During the trial, Mammon was questioned about where in the Hebrew Bible it says specifically that non-Jewish people cannot be buried next to Jews. The court ruled in favor of SCI because resolving the case “would require courts to determine what constitutes Jewish custom,” according to a Washington Post story.
In an older lawsuit against SCI in Florida, the company was sued after bones were discovered in a dump pile. SCI originally claimed that these were animal bones, according to a 2002 Associated Press story. But DNA tests confirmed that the bones belonged to some of the people who should have been buried in the cemetery. The cemetery manager, Peter Hartmann, committed suicide when the story broke. The lawsuit, which covered two Menorah Gardens cemeteries, in Fort Lauderdale and West Palm Beach, respectively, was settled in 2003 for $100 million.
At one point, local rabbis held meetings to discuss taking over the Menorah Gardens cemetery in West Palm Beach, said Rabbi Leonard Zucker, chairman of the Cemetery and Funeral Practices Committee of the Palm Beach County Board of Rabbis. But that never came to be, because “we couldn’t afford it,” Zucker said.
Still, Zucker, who is a Conservative rabbi, is not convinced that any wrongdoing took place. He said the mix-up may have been the fault of the company that owned the cemetery prior to SCI purchasing it.
“I had a number of people in my congregation who said, ‘I’m going to sue SCI.’ ‘What for?’ ‘Because everybody is suing them.’ That’s the sort of thing that was happening,” Zucker said. “SCI has deep pockets – so people have the tendency to sue the people with the deepest pockets. That’s why SCI gets sued so much.”

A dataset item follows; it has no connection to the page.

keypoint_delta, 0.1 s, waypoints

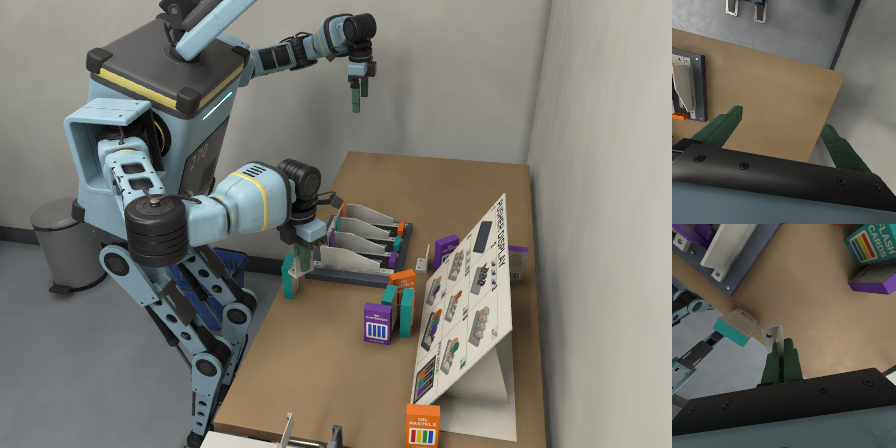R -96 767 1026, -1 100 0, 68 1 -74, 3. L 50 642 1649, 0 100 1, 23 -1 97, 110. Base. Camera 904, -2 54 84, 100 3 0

This statement doesn’t sit well with Sheldon Cohen, an Ohio dentist whose father’s bones were found in a dump pile at SCI’s Menorah Gardens cemetery in West Palm Beach. DNA tests confirmed that the bones belonged to his father, Hymen Cohen, an air force veteran who passed away in 1983.
“It was awful. A pretty horrifying thing,” Sheldon Cohen said. Cohen was compensated in the lawsuit, but he said the money does not come close to rectifying what happened.
“It was just too painful to keep proceeding with it,” he said.
Ellen Kleinert, whose husband is buried in SCI’s Fort Lauderdale cemetery, is also dissatisfied. Kleinert was not compensated, and this was because she refused to allow SCI’s staff to disinter her husband’s grave to conduct a DNA test. Disturbing the dead is against Judaism, she explained.
“The way we see it is, we lost my husband, the father of my children, twice. We don’t know where his body is,” she said.
She is working on a documentary film to expose what happened in the cemetery. But back in California, Bergman, whose prepaid grave is waiting for her under a tree next to her husband in Eden Memorial Park, doesn’t know about the DNA tests in Florida. As far as she is concerned, her husband, an architect who died at the age of 83 from Alzheimer’s disease, is still resting in peace on the same spot where he was laid to rest.
Though she joined the lawsuit and accepted the settlement payout, she told the Forward: “Truthfully, I’m not convinced the cemetery did something wrong. Personally I just don’t see it.”